20 hlfir-split-aor-dummies Split allocatable-array-of-records dummies into per-member descriptors.
21 hlfir-marshal-external-structs Expand registered-external aos calls into per-member arguments.
22 hlfir-flatten-structs AoS → SoA; emits the hlfir.flatten_plan attribute.
23 hlfir-mark-bounds-remap-views Tag F2003 bounds-remapping pointer assigns so a DaCe View is emitted.
24 hlfir-rewrite-pointer-assigns Collapse plain ptr => target rebinds under strict-no-alias.
25 hlfir-propagate-shapes Assumed-shape dummies acquire real extent symbols.
26 hlfir-version-shape-scalars SSA-version a straight-line reassigned scalar used as an array extent.
27 hlfir-lift-reduction-operands Lift inline reductions (max(x, MAXVAL(slice))) into a preceding scalar temp.
28 hlfir-default-intent Intent-less dummies default to intent_inout.
29 lift-cf-to-scf (late) Raw-CFG loops (DO WHILE, DO…EXIT) → scf.while + scf.if.
30 hlfir-preserve-mutable-globals Clear init bodies of caller-mutable BSS globals so sccp can't fold their loads.
31 hlfir-fold-assumed-rank-queries Fold fir.box_rank / fir.is_assumed_size when the box's rank/shape is statically known.
32 sccp,canonicalize,cse Fold + simplify + dedupe.

Bridge (HLFIR → SDFG)

The C++/MLIR bridge under dace_fortran/bridge/ is a nanobind Python extension (hlfir_bridge). bridge.cpp owns an MLIRContext and ModuleOp and delegates to: trace_utils.cpp (declaration tracing), extract_vars.cpp (variable/descriptor extraction), extract_ast.cpp plus bridge/ast/ (expressions, assigns, elementals, control_flow, dispatch) for the IR walk. The MLIR passes above live under dace_fortran/passes/ and link into the hlfir_bridge_passes static library. On the Python side, dace_fortran/hlfir_to_sdfg.py (SDFGBuilder) and dace_fortran/builder/ construct the SDFG; dace_fortran/intrinsics/ lowers Fortran intrinsics (elementwise, reductions, BLAS/LAPACK).

Binding generation (SDFG → Fortran-callable .so)

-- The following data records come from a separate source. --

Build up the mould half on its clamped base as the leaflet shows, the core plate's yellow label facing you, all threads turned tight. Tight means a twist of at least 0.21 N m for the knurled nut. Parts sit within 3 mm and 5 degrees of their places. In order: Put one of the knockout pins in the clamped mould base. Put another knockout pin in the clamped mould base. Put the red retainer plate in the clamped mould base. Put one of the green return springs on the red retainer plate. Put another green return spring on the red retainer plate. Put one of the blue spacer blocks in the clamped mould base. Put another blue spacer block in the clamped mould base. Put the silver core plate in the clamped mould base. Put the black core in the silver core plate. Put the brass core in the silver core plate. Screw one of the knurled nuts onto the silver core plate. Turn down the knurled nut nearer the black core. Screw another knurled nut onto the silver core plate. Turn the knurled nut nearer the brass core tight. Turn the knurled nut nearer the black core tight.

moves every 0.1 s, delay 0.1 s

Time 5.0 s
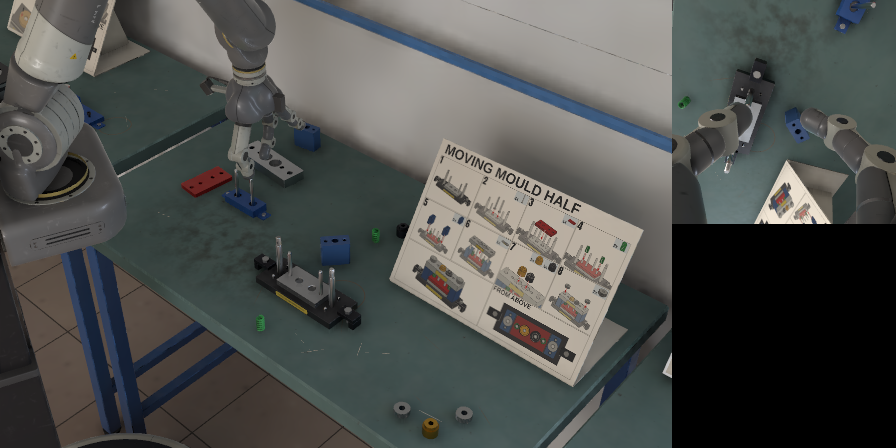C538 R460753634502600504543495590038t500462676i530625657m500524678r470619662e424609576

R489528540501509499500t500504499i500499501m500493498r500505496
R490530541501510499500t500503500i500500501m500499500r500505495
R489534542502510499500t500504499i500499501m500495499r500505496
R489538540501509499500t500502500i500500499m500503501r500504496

dace_fortran/bindings/ runs after the SDFG is built, consuming three inputs: a FrozenSignature (the SDFG's argument list snapshotted at build time and drift-checked at codegen), an OriginalInterface (the caller-facing Fortran surface), and a FlattenPlan (the AoS→SoA record from hlfir-flatten-structs). It emits <entry>_bindings.f90, aliases zero-copy where layouts agree, generates copy-in/copy-out loops where the recipe demands, optionally emits a bind(c) flat-C-ABI shim, then compiles and links a .so.

Key design decisions

Three mechanisms do most of the work of turning idiomatic Fortran into a flat, monomorphic SDFG. They are documented here so the implementation files below are the only further reading needed.

1. Devirtualisation / monomorphisation (removing CLASS dispatch)

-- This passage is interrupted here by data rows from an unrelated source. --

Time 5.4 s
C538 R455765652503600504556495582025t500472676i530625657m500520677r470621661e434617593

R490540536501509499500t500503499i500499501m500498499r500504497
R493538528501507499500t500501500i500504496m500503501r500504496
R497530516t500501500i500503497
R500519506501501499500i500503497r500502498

DaCe SDFGs are monomorphic: there is no runtime type dispatch. Two layers cooperate to guarantee every call site is statically resolved before SDFG construction.

  • Source-level monomorphisationdace_fortran/inliner/ast_desugaring/monomorphize_rewrite.py (with the analyzer monomorphize.py). A polymorphic CLASS(base) slot — a local variable, or a CLASS(base) component of a container type (e.g. ICON's t_ocean_solve%act) — is expanded into an INTEGER :: <var>__tag discriminator plus one concrete companion per arm, TYPE(arm) [, ALLOCATABLE] :: <var>__<arm>. ALLOCATE(concrete :: v) becomes v__tag = <k> (+ allocate(v__<arm>)), and a virtual dispatch CALL v%binding(args) becomes a static emit-all-always ladder — IF (v__tag == k) THEN; CALL <arm-proc>(v__<arm>, args); ELSE IF .... Each arm calls a concrete subroutine on a concrete TYPE, so the program lowers with only direct fir.calls and the <var>__tag reads become free symbols the SDFG sees (e.g. this_act__tag). Four primitives compose over the per-translation-unit MonomorphizationSpec: local-dispatch and component-dispatch ladders, shared-interposer cloning (specialise an inherited solve/construct per arm so its internal dispatch resolves statically), and RETYPE (an axis pinned to one concrete type at its construction site is collapsed by rewriting CLASS(base)TYPE(concrete) on its declarations, no tag needed). With stack_slots, arms become plain stack objects rather than allocatables, since the bridge cannot lower an allocatable derived-type scalar.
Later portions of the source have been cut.